A mother and her daughter have been charged with defrauding the Public Health System (Medicare) of more than $12 million through false claims through a pharmacy they own in South Florida, the federal prosecutor’s office for the Southern District said Friday. of this state.
Mirosis Gonzalez, 58, and his daughter Perioska Sosa, 32, were indicted by a grand jury for “bribing” Medicare beneficiaries in exchange for referrals to their pharmacy, then embezzling millions of dollars from the federal health care program. .

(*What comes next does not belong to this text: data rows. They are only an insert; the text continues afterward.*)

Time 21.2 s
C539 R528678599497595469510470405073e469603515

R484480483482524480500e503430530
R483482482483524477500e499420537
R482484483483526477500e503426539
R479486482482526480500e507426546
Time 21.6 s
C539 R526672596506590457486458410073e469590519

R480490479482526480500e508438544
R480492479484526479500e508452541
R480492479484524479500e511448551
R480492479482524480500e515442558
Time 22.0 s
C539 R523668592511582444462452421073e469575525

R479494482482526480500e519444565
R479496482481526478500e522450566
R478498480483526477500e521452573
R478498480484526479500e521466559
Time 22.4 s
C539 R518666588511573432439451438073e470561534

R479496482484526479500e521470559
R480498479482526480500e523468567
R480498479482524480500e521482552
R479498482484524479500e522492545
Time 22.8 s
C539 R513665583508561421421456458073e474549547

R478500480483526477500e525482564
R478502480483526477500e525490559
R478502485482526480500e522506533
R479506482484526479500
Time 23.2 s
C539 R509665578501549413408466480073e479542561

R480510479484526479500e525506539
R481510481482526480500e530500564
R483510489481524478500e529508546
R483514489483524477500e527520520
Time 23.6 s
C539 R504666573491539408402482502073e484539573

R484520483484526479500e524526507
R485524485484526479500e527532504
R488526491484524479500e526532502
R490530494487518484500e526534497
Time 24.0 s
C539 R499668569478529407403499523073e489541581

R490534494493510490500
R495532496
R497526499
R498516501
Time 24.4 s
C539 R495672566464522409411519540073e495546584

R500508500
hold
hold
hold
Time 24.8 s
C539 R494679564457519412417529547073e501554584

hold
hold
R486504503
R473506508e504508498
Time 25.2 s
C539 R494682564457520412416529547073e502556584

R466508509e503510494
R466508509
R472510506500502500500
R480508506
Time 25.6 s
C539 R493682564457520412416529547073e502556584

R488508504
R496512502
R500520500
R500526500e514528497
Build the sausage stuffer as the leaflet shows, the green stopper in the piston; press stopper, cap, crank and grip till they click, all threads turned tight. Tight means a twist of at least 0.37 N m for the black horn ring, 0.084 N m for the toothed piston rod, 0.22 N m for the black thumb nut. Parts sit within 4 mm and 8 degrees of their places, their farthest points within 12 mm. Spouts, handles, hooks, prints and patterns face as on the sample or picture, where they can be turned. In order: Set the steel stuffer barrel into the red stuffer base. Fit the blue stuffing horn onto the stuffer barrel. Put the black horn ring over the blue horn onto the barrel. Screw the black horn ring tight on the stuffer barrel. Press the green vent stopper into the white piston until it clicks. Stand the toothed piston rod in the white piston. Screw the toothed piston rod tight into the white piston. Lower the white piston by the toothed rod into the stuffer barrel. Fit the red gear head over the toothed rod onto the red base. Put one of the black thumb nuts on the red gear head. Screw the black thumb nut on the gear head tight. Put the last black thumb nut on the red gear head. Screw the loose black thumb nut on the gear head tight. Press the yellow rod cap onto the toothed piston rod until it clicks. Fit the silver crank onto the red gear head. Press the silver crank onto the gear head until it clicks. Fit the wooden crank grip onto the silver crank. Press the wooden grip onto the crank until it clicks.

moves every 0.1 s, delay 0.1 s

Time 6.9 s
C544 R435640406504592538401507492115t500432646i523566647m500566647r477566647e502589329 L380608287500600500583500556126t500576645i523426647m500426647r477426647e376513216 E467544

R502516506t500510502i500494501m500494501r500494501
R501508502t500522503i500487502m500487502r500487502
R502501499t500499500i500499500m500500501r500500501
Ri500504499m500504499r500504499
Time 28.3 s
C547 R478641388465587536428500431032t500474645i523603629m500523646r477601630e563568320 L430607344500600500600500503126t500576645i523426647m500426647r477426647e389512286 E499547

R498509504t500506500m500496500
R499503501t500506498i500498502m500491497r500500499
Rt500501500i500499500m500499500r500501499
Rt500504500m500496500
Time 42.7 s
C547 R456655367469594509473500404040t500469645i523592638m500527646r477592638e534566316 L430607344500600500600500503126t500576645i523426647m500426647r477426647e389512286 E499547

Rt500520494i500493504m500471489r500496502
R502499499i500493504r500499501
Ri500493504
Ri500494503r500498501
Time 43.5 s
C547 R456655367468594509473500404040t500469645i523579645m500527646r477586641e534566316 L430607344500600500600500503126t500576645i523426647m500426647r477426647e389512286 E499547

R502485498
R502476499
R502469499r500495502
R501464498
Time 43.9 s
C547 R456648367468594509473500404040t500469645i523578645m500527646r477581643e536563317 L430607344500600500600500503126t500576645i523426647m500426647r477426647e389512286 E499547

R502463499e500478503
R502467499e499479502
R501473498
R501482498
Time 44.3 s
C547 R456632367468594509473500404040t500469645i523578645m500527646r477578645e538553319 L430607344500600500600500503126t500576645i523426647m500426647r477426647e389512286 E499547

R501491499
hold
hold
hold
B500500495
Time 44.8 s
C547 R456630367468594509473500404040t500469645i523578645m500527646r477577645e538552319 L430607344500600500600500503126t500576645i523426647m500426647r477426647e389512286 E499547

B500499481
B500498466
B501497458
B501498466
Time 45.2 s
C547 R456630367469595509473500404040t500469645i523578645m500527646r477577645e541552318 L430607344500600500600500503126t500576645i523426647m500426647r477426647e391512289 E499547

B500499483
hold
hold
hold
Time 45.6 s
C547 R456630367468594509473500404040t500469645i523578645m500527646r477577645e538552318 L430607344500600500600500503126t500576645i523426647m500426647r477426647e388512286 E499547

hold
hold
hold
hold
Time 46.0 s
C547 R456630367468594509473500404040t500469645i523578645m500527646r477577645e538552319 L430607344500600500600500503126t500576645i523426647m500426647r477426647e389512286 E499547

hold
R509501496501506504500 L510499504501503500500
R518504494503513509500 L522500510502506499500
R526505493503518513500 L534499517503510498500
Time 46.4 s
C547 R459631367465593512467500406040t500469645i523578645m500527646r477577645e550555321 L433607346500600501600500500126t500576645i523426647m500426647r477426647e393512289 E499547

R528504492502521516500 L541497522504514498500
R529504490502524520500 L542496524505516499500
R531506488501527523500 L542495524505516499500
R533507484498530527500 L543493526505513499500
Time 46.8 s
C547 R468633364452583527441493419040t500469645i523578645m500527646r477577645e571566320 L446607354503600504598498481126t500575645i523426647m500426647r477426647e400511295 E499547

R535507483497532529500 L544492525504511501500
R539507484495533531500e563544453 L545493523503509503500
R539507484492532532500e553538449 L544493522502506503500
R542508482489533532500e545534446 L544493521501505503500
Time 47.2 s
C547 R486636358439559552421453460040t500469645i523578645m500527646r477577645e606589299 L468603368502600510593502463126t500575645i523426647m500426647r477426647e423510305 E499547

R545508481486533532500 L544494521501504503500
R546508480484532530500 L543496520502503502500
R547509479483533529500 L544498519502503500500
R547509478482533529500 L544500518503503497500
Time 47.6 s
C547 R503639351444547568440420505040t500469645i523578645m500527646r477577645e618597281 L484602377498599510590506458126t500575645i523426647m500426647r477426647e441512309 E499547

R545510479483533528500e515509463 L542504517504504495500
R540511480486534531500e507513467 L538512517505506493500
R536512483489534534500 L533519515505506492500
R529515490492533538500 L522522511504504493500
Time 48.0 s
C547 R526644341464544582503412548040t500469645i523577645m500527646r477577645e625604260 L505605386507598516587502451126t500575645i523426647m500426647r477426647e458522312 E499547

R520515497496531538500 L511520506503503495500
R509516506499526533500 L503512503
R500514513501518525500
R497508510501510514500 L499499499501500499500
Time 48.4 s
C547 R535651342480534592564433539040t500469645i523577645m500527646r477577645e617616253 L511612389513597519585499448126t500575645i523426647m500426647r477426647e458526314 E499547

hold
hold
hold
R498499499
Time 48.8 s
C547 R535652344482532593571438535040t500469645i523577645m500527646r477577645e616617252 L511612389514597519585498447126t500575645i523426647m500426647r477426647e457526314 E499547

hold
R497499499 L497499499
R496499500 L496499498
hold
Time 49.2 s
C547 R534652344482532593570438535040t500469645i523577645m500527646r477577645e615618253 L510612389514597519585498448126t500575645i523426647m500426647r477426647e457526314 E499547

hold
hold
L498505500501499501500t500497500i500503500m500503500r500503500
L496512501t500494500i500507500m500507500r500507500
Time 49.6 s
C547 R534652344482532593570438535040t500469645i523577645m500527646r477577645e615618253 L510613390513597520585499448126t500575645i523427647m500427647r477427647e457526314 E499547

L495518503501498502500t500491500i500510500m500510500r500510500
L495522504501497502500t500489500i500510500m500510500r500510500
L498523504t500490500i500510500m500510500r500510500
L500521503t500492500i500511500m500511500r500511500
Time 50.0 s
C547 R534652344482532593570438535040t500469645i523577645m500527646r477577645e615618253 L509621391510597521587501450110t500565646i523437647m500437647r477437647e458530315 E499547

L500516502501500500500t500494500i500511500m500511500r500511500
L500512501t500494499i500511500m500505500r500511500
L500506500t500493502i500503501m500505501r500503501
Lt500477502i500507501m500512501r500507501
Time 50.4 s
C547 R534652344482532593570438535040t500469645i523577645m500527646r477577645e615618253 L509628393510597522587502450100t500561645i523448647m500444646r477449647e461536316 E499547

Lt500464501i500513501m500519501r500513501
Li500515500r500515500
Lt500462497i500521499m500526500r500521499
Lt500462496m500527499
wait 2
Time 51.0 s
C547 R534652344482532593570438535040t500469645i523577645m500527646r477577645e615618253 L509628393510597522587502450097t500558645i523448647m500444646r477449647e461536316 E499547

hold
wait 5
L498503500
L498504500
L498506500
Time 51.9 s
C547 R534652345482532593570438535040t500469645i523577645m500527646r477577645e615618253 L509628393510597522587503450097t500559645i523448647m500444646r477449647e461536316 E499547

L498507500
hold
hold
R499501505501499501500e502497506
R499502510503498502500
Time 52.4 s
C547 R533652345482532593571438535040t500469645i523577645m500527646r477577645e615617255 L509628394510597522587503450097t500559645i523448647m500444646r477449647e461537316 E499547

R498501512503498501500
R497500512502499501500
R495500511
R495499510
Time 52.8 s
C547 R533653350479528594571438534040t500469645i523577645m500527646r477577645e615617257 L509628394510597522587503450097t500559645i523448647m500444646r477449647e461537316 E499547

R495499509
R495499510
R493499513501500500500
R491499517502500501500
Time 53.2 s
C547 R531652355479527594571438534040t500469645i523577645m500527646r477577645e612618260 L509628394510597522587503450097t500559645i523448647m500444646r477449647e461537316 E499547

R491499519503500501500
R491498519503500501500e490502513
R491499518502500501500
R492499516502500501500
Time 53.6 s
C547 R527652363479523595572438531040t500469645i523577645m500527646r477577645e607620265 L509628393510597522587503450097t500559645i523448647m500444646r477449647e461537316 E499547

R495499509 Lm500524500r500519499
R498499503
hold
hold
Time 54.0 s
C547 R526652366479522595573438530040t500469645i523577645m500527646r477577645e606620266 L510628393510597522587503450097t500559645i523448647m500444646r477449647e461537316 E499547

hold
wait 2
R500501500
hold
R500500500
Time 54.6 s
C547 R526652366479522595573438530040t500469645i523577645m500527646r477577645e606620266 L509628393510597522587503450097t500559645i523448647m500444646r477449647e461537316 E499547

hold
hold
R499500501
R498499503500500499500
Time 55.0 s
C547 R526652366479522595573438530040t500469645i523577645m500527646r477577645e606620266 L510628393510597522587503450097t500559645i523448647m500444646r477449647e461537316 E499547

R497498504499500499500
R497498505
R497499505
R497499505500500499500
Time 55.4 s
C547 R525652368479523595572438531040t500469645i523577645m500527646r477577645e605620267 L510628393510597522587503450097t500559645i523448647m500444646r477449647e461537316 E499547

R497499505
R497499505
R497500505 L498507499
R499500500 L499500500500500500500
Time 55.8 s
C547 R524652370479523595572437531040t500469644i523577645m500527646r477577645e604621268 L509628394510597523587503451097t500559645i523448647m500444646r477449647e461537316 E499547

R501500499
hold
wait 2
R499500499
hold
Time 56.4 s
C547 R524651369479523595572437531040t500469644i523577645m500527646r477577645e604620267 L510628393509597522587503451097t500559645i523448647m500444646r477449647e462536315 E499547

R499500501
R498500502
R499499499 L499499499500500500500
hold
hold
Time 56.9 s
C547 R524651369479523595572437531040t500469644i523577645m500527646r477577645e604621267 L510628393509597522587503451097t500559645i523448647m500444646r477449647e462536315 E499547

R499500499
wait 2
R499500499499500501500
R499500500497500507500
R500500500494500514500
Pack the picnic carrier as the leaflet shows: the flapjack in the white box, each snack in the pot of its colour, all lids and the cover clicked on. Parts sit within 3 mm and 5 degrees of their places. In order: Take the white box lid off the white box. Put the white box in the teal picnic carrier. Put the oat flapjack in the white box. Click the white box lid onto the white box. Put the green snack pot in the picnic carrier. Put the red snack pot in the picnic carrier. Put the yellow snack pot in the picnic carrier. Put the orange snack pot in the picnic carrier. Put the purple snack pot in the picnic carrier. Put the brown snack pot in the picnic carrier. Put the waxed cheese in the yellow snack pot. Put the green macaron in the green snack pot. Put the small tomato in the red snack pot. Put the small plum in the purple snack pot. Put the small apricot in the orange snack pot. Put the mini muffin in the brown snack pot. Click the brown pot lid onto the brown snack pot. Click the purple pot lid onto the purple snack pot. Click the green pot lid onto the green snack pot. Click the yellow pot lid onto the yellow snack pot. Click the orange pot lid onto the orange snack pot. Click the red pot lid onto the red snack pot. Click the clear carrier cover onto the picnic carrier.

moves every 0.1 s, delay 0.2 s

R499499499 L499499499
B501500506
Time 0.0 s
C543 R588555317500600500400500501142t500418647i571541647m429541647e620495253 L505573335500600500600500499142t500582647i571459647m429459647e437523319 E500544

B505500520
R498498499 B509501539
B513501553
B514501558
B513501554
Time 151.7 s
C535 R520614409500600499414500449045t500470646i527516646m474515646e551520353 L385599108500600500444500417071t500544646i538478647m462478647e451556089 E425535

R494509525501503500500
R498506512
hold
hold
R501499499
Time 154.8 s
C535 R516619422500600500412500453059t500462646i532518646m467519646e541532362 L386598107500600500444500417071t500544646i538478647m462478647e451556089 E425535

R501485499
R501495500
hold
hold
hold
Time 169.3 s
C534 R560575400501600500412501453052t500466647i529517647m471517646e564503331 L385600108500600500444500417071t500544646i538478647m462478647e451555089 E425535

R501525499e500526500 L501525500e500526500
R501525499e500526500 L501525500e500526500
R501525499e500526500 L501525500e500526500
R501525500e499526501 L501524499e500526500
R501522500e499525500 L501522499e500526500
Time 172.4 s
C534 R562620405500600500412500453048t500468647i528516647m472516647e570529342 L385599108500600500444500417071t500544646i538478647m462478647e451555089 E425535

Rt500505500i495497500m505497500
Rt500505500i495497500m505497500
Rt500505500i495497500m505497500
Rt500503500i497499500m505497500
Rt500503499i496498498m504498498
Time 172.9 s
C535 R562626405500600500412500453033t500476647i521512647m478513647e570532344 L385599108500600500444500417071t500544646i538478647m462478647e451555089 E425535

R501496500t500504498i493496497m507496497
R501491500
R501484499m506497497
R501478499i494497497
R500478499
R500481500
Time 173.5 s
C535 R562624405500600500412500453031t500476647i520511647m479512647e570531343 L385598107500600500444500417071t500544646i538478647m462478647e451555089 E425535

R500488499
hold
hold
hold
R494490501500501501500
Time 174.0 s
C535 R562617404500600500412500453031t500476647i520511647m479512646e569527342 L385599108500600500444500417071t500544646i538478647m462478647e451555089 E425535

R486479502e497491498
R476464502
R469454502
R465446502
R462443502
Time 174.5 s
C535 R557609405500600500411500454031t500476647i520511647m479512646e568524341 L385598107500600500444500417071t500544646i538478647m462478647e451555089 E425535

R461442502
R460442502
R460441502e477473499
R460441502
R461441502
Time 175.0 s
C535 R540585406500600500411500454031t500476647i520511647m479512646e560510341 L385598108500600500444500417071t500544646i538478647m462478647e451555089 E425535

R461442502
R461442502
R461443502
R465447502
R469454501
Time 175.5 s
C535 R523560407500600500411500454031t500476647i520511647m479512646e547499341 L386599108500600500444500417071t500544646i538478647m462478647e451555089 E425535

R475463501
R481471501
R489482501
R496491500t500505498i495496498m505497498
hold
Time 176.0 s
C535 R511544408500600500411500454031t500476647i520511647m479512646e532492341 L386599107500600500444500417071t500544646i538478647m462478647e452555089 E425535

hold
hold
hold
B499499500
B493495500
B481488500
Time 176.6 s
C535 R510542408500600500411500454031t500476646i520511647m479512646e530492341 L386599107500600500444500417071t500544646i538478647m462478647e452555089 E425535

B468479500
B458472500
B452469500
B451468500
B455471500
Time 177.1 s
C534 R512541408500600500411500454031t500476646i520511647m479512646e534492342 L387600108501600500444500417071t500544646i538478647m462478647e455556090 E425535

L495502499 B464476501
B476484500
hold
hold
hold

Gonzalez and Sosa owned an Aviva Care pharmacy in Sunrise, Broward County, north of Miami, and from 2016 to 2020 “paid bribes to marketing and telemedicine companies in exchange for referrals of Medicare beneficiaries” to the pharmacy, as well as medical referrals, according to the indictment.
“Bribed companies” sent Aviva expensive medical equipment and prescriptions through Medicare “regardless of medical need or eligibility for reimbursement.”
During these years, the defendants negotiated bribery agreements with the companies and created false contracts intended to disguise the bribes as payments for marketing and other services, the prosecutor’s office said in a statement.
According to the indictment, the mother and daughter submitted more than $12 million in false claims to Medicare, with Aviva receiving more than $8.4 million.
The mother and daughter were charged with “health care fraud and conspiracy to commit wire fraud and conspiracy to pay health care kickbacks.”